Dalam eksepsi tersebut, Hasto meminta majelis hakim untuk menolak surat dakwaan yang diajukan oleh KPK. “Saya memohon kepada majelis hakim yang mulia untuk menolak surat dakwaan yang diajukan oleh KPK karena proses P-21 yang dipaksakan dan melanggar hak saya sebagai terdakwa,” ujarnya.
Hasto pun menjelaskan soal dampak dari proses P-21 yang tak adil terhadap konstruksi surat dakwaan.
“Proses P-21 yang dipaksakan ini menyebabkan surat dakwaan banyak mengandung hal-hal yang merugikan saya. Fakta-fakta hukum versi KPK berbeda dengan fakta-fakta persidangan sebelumnya yang sudah inkracht,” katanya.

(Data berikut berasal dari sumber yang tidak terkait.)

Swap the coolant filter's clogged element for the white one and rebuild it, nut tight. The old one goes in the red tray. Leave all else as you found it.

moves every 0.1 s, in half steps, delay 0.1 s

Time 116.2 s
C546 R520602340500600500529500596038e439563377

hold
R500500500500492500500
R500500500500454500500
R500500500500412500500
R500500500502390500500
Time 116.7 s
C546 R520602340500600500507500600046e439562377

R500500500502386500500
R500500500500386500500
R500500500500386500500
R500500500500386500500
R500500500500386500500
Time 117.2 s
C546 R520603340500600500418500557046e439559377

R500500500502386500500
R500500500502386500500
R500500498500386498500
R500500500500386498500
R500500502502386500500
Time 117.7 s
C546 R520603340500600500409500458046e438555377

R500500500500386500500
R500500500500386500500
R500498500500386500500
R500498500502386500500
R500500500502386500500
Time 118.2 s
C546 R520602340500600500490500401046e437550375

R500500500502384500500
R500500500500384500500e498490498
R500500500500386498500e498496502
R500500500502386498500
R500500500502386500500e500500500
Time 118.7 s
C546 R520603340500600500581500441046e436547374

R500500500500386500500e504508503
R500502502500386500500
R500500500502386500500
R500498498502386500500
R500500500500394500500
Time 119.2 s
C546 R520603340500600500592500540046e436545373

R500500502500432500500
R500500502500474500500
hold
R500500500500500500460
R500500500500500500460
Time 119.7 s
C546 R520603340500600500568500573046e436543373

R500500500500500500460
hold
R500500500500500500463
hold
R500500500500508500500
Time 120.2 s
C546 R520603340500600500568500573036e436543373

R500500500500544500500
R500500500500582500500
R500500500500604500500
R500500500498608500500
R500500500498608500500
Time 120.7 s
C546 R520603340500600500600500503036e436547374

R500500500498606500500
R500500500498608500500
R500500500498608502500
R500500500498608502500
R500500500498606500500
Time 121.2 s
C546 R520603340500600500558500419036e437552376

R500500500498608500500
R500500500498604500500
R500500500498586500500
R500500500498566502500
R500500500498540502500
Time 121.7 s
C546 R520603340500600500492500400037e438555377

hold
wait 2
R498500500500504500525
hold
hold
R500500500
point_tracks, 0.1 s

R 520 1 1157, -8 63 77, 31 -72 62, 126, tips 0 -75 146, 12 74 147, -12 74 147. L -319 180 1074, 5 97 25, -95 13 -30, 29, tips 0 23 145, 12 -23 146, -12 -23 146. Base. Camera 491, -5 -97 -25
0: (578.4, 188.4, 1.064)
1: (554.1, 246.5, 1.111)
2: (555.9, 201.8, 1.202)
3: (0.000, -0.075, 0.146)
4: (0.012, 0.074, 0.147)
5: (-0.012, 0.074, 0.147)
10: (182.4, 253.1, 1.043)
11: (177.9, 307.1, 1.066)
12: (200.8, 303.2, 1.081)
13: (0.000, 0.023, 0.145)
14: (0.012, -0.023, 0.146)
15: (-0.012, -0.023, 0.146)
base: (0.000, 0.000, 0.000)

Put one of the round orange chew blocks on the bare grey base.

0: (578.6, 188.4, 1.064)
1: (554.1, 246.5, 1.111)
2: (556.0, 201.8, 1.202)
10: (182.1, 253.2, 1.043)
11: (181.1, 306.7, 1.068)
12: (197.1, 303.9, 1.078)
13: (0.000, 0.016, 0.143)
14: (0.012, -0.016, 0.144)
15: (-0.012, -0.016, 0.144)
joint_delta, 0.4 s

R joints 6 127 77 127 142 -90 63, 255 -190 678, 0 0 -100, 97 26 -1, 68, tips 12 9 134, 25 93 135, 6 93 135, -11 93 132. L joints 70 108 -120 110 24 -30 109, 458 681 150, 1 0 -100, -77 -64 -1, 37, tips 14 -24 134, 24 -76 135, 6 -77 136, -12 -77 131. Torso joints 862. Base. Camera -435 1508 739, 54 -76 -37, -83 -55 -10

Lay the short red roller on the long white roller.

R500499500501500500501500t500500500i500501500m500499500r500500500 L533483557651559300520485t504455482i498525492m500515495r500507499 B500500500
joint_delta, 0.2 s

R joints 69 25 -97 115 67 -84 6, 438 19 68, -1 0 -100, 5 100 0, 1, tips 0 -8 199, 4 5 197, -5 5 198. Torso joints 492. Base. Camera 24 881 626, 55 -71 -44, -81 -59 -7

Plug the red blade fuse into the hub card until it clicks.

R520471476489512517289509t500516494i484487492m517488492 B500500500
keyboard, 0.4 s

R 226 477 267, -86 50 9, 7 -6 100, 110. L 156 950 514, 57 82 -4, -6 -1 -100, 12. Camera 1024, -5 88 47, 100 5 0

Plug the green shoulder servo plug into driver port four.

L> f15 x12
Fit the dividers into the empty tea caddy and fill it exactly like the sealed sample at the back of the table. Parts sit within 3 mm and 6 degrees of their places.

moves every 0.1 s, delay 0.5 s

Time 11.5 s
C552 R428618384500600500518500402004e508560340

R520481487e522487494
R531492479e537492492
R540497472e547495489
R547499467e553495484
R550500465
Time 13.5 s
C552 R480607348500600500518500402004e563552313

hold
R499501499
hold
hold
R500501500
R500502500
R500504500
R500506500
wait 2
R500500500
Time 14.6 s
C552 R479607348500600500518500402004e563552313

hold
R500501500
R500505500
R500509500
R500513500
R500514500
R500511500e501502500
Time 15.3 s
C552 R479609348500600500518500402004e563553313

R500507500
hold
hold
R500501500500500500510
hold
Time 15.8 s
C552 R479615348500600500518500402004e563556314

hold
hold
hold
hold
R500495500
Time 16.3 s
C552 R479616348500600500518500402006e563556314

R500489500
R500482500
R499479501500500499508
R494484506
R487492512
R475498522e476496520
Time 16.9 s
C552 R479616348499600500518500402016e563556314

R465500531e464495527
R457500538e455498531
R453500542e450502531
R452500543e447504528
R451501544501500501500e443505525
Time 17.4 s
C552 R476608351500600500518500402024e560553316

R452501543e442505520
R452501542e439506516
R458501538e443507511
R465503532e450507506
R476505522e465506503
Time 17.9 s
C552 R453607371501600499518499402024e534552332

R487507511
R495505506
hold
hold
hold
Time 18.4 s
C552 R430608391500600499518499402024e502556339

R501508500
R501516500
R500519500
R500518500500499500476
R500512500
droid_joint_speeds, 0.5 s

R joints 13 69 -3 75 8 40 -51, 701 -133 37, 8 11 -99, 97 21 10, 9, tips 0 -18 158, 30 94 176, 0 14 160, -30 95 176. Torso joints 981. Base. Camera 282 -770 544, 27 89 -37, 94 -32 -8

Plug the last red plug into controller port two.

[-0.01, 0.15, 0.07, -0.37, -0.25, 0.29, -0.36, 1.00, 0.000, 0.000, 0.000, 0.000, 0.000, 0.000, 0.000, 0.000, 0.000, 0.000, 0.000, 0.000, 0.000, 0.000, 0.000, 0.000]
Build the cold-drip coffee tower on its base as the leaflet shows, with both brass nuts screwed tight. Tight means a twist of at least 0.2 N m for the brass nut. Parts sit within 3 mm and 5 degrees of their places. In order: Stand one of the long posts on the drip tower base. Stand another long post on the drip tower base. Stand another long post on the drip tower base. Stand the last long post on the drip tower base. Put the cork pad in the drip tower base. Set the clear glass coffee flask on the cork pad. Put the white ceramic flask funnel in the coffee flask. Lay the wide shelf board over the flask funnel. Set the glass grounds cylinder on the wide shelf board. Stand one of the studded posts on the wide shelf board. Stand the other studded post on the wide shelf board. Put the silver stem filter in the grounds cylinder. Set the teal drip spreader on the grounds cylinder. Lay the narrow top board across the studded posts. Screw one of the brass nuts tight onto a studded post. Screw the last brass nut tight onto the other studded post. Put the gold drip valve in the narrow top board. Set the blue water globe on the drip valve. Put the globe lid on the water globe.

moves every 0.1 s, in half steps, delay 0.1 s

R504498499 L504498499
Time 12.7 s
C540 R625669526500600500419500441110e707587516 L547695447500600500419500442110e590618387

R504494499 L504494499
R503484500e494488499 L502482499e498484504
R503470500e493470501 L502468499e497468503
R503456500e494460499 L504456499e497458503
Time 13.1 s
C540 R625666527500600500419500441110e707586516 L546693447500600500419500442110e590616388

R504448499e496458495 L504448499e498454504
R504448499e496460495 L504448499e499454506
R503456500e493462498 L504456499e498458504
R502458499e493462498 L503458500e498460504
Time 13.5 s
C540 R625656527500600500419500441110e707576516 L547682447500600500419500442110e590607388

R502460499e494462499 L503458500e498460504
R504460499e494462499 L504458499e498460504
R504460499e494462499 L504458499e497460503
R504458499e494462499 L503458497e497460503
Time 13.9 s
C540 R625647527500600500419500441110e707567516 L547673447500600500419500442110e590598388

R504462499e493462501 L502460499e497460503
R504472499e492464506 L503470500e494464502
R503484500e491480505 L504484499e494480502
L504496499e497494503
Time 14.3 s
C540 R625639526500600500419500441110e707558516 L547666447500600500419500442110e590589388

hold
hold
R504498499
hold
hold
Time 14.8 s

Lebih lanjut, kata Hasto, proses P-21 yang dipaksakan ini membuat gugurnya gugatan praperadilan yang diajukan oleh penasihat hukumnya.
“Proses P-21 yang dipercepat ini menyebabkan gugatan praperadilan kami gugur. KPK tidak menghormati lembaga peradilan dan hak-hak saya sebagai terdakwa,” kata Hasto.
Hasto juga meminta kepada majelis hakim untuk menolak surat dakwaan yang diajukan oleh Komisi Antirasuah. “Saya memohon kepada majelis hakim yang mulia untuk menolak surat dakwaan yang diajukan oleh KPK karena proses P-21 yang dipaksakan dan melanggar hak saya sebagai terdakwa,” ujarnya.
Dalam perkara ini, Hasto didakwa melanggar Pasal 5 ayat 1 huruf a atau Pasal 13 Undang-undang Pemberantasan Tindak Pidana Korupsi (UU Tipikor) jo Pasal 55 ayat 1 ke-1 KUHP jo Pasal 64 ayat 1 KUHP.
Kemudian, Pasal 21 UU Tipikor jo Pasal 65 ayat 1 KUHP yang mengatur ancaman pidana penjara paling singkat 3 tahun dan paling lama 12 tahun dan atau denda paling sedikit Rp150 juta dan paling banyak Rp600 juta.